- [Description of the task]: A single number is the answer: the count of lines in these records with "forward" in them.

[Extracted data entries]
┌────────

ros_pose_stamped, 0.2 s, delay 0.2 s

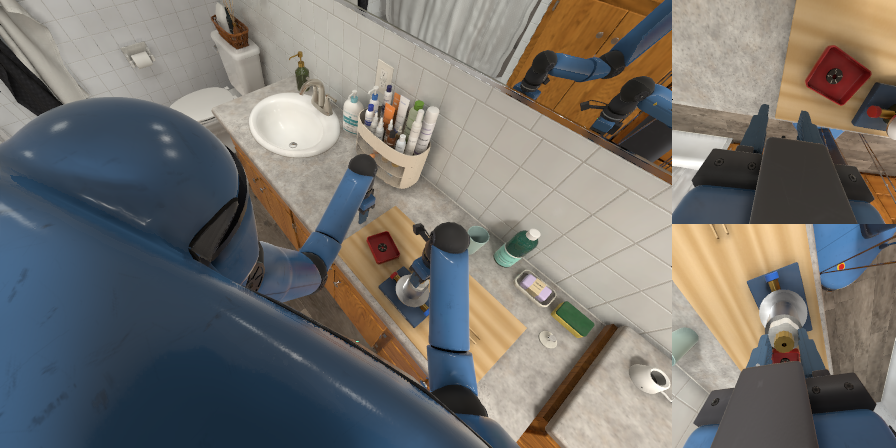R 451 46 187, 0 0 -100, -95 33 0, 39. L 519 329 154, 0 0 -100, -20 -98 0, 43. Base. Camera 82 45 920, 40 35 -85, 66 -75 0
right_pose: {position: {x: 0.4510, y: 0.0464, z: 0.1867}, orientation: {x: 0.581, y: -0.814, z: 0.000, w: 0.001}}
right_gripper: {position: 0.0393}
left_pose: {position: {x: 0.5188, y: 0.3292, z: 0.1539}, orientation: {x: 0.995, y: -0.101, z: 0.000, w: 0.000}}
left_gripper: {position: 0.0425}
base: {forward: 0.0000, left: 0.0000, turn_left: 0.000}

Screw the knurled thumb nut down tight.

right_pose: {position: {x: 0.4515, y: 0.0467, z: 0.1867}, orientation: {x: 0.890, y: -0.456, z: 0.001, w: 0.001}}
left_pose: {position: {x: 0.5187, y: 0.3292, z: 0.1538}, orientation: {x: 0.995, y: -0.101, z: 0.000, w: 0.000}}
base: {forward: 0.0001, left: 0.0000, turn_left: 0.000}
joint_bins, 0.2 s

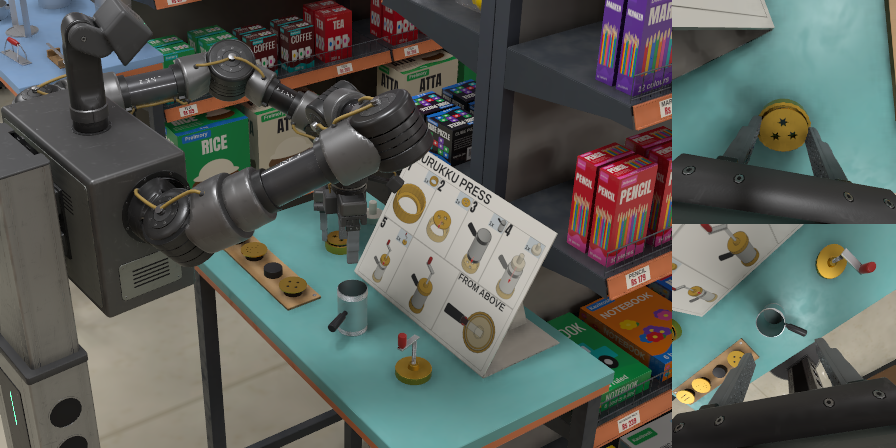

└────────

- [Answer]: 2